Two new grants will further BHI research into progeria and pulmonary hypertension:
MRC: Gene-inspired therapy to rescue cardiovascular disease in progeria: awarded to Professor Paolo Maddedu
Hutchinson-Gilford progeria syndrome (HGPS), characterised by a rapidly ageing appearance, is a rare disease caused by an abnormal gene and related protein. Because there is no effective cure, children with HGPS will, on average, die of cardiovascular disease at around 14 years old.
This project proposes a new treatment where a gene – found in people who live a long and healthy life – is transferred to rescue the premature cardiovascular senescence typical of HGPS patients.

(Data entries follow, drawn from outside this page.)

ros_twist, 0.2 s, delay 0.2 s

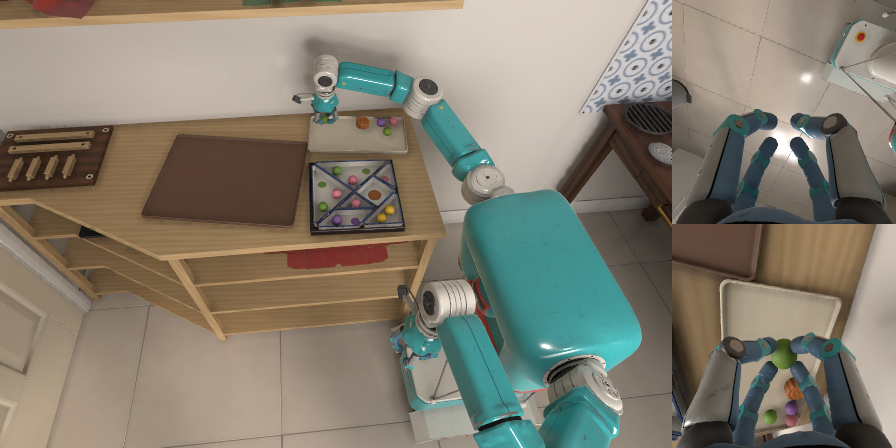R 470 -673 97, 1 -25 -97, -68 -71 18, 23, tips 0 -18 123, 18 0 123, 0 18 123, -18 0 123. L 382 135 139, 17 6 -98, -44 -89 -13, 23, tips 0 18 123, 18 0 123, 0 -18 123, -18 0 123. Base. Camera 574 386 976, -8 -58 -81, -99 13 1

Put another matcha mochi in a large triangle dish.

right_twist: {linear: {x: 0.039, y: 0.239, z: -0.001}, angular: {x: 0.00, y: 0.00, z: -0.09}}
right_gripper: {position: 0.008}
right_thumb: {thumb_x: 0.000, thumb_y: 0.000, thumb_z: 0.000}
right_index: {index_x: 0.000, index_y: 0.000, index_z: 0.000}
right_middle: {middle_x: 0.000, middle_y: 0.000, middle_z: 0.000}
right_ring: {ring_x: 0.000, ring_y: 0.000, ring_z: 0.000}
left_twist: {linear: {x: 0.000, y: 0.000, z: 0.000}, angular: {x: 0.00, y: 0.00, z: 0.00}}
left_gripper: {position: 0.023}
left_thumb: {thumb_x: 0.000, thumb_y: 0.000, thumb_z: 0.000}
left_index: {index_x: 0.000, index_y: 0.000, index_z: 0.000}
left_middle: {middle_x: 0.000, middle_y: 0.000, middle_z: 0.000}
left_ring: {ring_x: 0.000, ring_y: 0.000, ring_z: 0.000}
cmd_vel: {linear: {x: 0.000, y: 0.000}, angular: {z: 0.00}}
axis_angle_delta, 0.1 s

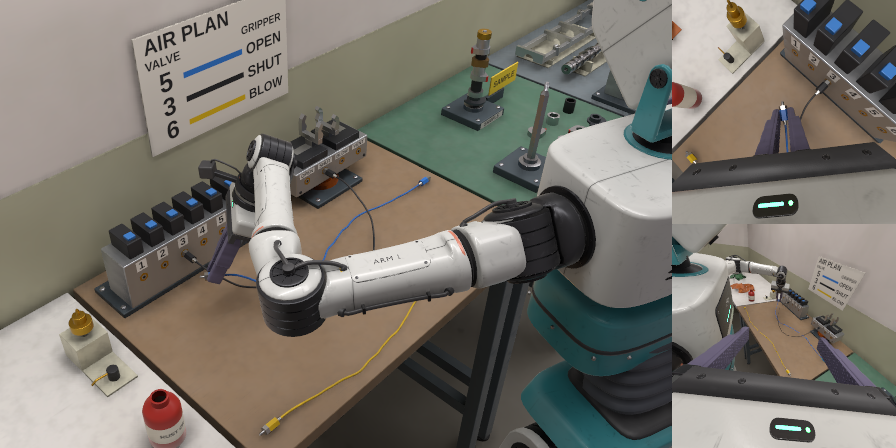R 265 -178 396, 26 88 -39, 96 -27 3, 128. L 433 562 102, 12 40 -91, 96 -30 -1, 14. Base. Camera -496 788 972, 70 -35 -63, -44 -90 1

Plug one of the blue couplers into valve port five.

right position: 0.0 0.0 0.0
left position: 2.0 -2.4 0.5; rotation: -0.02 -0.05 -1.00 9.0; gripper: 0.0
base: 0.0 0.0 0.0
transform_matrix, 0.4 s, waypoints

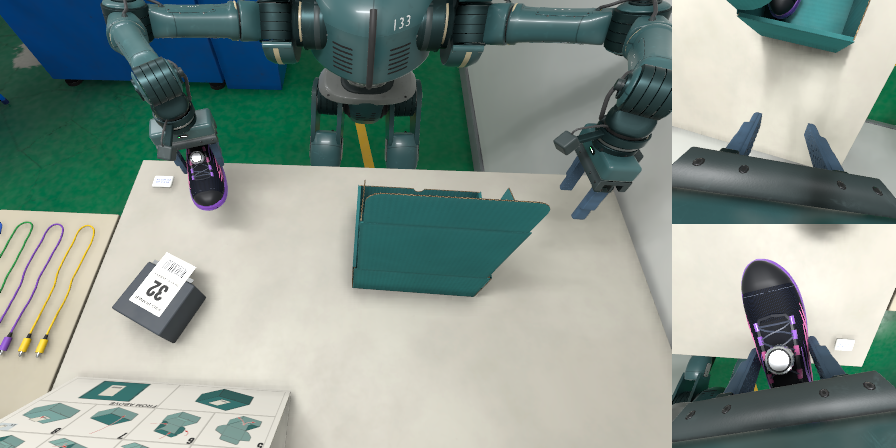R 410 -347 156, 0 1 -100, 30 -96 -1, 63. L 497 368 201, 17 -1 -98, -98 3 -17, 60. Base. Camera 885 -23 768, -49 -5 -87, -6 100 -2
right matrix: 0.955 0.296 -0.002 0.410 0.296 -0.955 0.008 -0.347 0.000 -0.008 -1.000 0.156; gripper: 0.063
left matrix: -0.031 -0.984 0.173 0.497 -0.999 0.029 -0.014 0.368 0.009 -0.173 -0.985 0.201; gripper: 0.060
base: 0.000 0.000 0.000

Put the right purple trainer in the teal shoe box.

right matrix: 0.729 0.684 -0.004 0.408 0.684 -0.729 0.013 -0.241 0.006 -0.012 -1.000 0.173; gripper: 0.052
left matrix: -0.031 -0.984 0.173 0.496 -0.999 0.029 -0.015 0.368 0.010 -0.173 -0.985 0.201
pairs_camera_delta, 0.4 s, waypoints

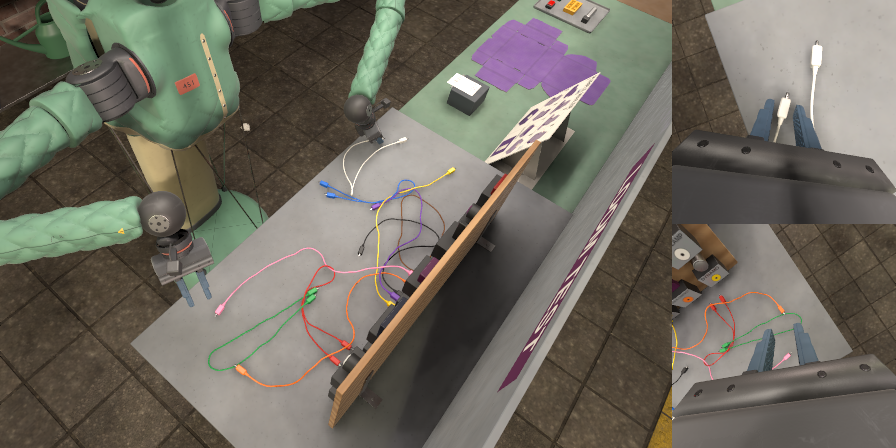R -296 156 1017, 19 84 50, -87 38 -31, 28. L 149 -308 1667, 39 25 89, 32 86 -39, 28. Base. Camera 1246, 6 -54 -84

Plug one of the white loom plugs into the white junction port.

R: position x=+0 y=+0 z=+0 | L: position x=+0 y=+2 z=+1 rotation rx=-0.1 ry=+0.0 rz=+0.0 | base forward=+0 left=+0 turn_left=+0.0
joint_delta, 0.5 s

Professor Paolo Madeddu’s team has discovered a beneficial variant of the BPIFB4 gene, and shown in animal models that transferring this gene reduces the suffering from a heart attack, diabetes and high blood pressure. Preliminary studies showed that the longevity BPIFB4 mutation can benefit some molecular mechanisms that are dysfunctional in children with HGPS.
Paolo says:
“We will determine the efficacy of BPIFB4 gene therapy in HGPS mice, looking at the treatment’s ability to preserve heart and blood vessel function. In addition, we will investigate the mechanisms underpinning this benefit, using human cells from HGPS patients. If results are positive, we will continue our research confirming the lack of toxicity, defining the best dose and timing of treatment for prolonged benefit and the advantage of adding BPIFB4 therapy to current drugs, in view of obtaining permission for a clinical study in patients.”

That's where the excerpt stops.